Synthesizing Evidence: Data-Pooling as a Tool for Treatment Selection in Online Experiments

Randomized experiments are the gold standard for causal inference but face significant challenges in business applications, including limited traffic allocation, the need for heterogeneous treatment effect estimation, and the complexity of managing overlapping experiments. These factors lead to high variability in treatment effect estimates, making data-driven policy roll out difficult. To address these issues, we introduce the data pooling treatment roll-out (DPTR) framework, which enhances policy roll-out by pooling data across experiments rather than focusing narrowly on individual ones. DPTR can effectively accommodate both overlapping and non-overlapping traffic scenarios, regardless of linear or nonlinear model specifications. We demonstrate the framework's robustness through a three-pronged validation: (a) theoretical analysis shows that DPTR surpasses the traditional difference-in-mean and ordinary least squares methods under non-overlapping experiments, particularly when the number of experiments is large; (b) synthetic simulations confirm its adaptability in complex scenarios with overlapping traffic, rich covariates and nonlinear specifications; and (c) empirical applications to two experimental datasets from real world platforms, demonstrating its effectiveness in guiding customized policy roll-outs for subgroups within a single experiment, as well as in coordinating policy deployments across multiple experiments with overlapping scenarios. By reducing estimation variability to improve decision-making effectiveness, DPTR provides a scalable, practical solution for online platforms to better leverage their experimental data in today's increasingly complex business environments.
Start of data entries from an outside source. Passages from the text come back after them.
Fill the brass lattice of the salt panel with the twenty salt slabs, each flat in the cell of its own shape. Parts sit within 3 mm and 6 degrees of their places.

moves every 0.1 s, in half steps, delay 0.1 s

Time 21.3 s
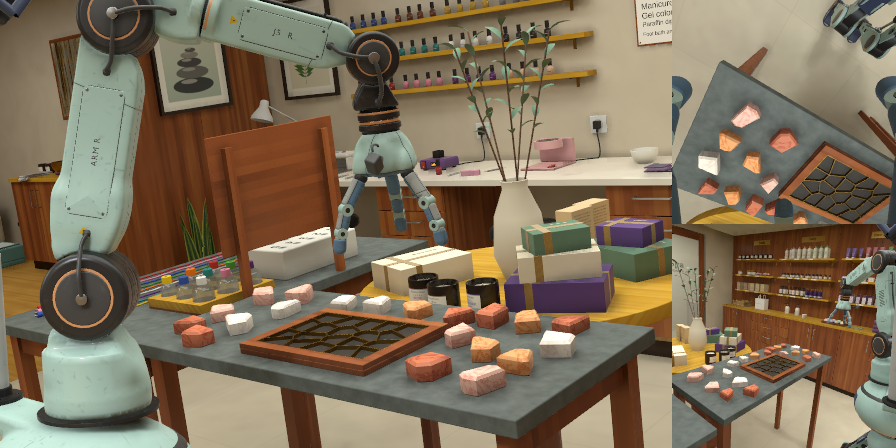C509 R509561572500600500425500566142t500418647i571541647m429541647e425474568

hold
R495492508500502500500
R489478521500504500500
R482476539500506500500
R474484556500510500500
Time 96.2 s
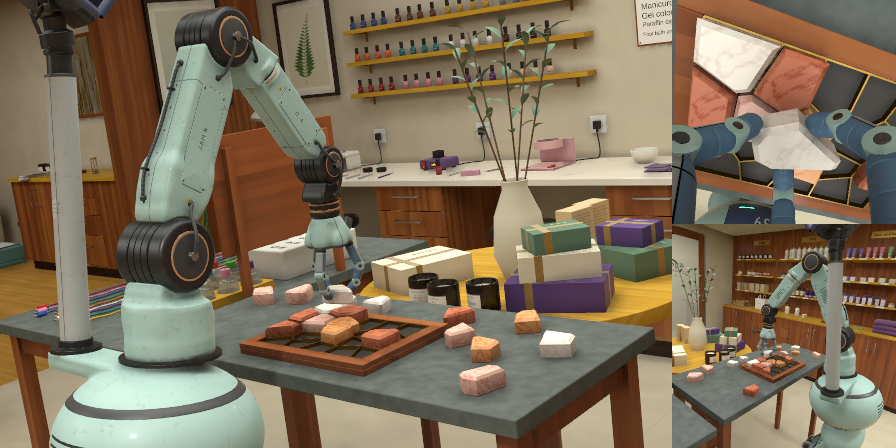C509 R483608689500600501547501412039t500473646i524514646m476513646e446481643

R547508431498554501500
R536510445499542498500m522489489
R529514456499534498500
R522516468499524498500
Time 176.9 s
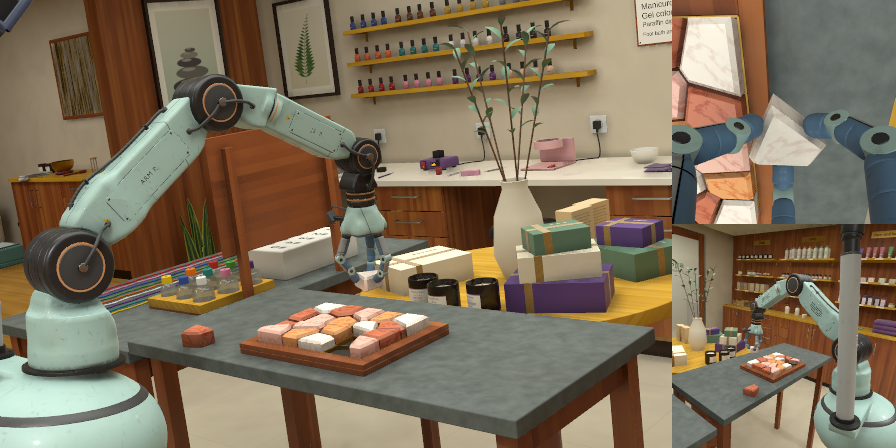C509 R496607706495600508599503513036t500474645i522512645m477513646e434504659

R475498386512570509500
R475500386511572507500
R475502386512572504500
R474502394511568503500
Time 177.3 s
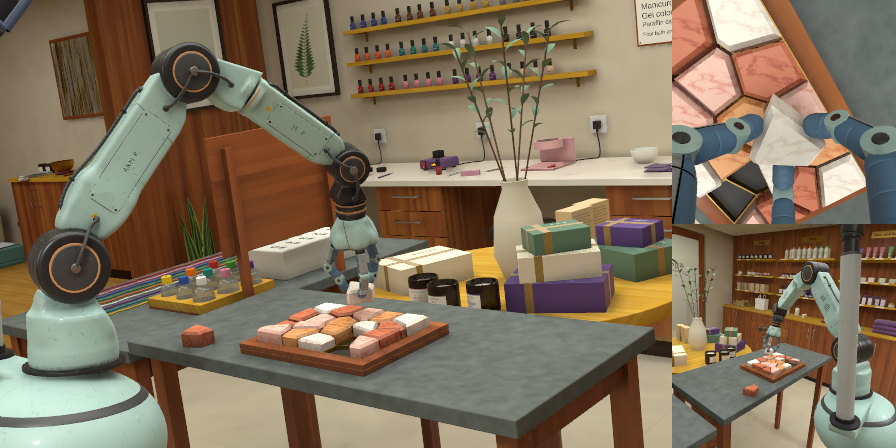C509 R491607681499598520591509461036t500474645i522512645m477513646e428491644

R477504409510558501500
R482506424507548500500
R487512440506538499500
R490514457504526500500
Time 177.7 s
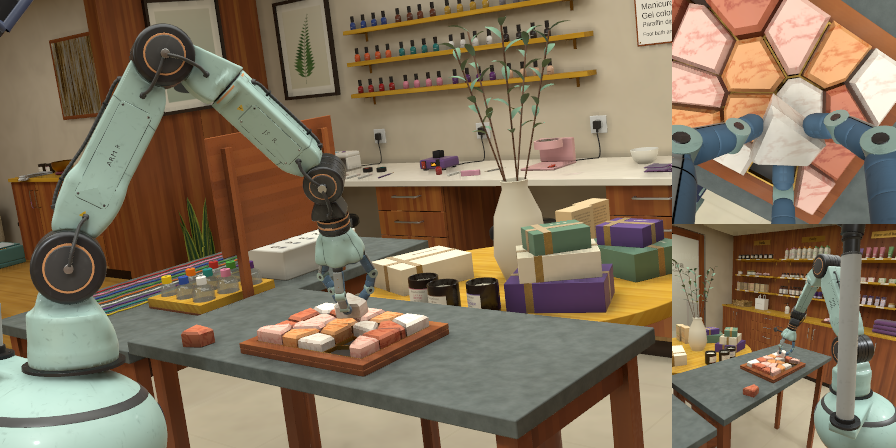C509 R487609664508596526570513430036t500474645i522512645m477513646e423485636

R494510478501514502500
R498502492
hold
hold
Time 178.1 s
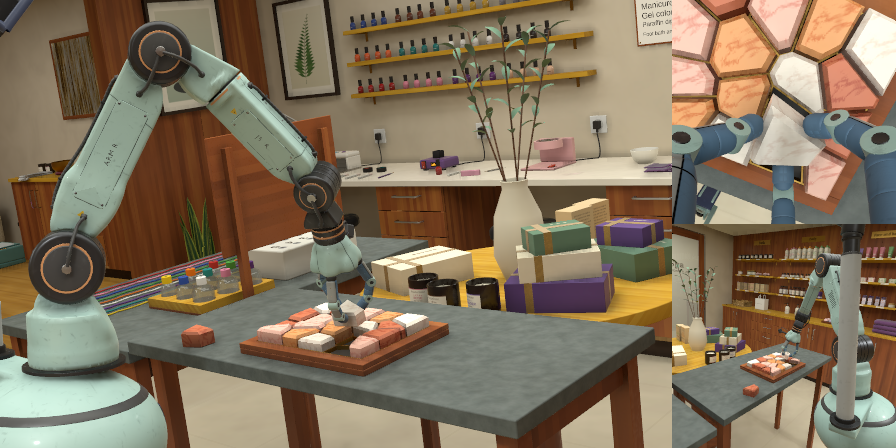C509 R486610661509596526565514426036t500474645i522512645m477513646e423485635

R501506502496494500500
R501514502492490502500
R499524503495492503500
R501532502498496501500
翻译：随机对照实验是因果推断的金标准，但在商业应用中面临重大挑战，包括有限的流量分配、异质处理效应估计的需求以及重叠实验管理的复杂性。这些因素导致处理效应估计的高度变异性，使得基于数据的政策推广变得困难。为解决这些问题，我们提出了数据池化处理推广（DPTR）框架，该框架通过跨实验而非单一实验汇聚数据来增强政策推广效果。DPTR能有效适应重叠与非重叠流量场景，无论模型规范是线性还是非线性。我们通过三重验证证明该框架的稳健性：（a）理论分析表明，在非重叠实验下，尤其是当实验数量较大时，DPTR超越了传统的均值差法和普通最小二乘法；（b）合成模拟证实了其在具有重叠流量、丰富协变量和非线性规范等复杂场景中的适应性；（c）对来自真实世界平台的两个实验数据集的实证应用证明，该框架在指导单一实验中子组的定制化政策推广以及在重叠场景下协调跨多个实验的政策部署方面均具有有效性。通过减少估计变异性以提高决策有效性，DPTR为在线平台提供了可扩展、实用的解决方案，助力其在当今日益复杂的商业环境中更好地利用实验数据。